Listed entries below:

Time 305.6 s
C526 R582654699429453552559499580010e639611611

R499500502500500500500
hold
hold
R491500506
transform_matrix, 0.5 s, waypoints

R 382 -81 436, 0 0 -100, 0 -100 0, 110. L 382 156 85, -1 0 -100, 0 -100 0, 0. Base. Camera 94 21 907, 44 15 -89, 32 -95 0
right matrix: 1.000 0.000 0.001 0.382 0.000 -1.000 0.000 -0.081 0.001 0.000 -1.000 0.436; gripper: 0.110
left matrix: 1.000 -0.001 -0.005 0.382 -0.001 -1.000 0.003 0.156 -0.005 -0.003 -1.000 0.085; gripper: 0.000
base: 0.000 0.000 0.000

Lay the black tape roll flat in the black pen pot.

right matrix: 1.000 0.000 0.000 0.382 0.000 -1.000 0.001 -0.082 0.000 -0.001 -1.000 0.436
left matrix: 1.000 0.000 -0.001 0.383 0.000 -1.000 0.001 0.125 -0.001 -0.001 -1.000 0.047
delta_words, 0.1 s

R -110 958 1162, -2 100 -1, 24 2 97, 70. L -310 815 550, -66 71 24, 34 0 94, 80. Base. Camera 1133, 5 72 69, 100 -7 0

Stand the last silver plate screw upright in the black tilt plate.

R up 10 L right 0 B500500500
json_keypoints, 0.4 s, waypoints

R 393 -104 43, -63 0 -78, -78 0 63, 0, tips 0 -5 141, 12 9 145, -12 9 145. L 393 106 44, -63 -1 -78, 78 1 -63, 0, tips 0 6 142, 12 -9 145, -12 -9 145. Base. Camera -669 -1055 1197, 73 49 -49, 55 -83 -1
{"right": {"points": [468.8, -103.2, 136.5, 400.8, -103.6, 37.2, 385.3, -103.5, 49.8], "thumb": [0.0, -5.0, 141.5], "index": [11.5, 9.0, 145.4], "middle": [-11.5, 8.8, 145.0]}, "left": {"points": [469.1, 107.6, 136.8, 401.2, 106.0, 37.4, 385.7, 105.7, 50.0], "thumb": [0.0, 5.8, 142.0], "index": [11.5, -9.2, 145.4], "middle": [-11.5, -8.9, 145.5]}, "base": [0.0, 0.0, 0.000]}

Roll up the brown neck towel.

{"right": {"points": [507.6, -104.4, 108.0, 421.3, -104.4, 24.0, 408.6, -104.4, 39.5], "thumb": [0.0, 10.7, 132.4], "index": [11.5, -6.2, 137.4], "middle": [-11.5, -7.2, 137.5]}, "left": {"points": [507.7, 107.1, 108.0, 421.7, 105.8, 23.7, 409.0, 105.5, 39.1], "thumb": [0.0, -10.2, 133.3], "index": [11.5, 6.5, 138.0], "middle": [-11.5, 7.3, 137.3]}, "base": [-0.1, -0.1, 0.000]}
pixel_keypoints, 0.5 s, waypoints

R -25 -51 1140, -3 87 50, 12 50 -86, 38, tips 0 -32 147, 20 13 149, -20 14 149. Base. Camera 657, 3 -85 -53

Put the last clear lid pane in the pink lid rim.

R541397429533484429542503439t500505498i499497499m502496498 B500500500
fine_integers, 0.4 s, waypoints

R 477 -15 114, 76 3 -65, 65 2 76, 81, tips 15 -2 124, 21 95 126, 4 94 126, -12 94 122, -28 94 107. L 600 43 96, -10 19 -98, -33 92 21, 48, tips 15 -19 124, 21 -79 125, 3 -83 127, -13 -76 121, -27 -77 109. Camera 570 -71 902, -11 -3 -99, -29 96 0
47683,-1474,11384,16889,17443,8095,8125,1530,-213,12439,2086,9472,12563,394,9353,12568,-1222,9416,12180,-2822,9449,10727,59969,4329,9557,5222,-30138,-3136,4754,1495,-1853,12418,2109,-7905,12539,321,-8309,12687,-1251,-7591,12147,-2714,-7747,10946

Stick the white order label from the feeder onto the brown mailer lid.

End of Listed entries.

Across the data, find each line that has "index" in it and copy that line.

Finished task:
{"right": {"points": [468.8, -103.2, 136.5, 400.8, -103.6, 37.2, 385.3, -103.5, 49.8], "thumb": [0.0, -5.0, 141.5], "index": [11.5, 9.0, 145.4], "middle": [-11.5, 8.8, 145.0]}, "left": {"points": [469.1, 107.6, 136.8, 401.2, 106.0, 37.4, 385.7, 105.7, 50.0], "thumb": [0.0, 5.8, 142.0], "index": [11.5, -9.2, 145.4], "middle": [-11.5, -8.9, 145.5]}, "base": [0.0, 0.0, 0.000]}
{"right": {"points": [507.6, -104.4, 108.0, 421.3, -104.4, 24.0, 408.6, -104.4, 39.5], "thumb": [0.0, 10.7, 132.4], "index": [11.5, -6.2, 137.4], "middle": [-11.5, -7.2, 137.5]}, "left": {"points": [507.7, 107.1, 108.0, 421.7, 105.8, 23.7, 409.0, 105.5, 39.1], "thumb": [0.0, -10.2, 133.3], "index": [11.5, 6.5, 138.0], "middle": [-11.5, 7.3, 137.3]}, "base": [-0.1, -0.1, 0.000]}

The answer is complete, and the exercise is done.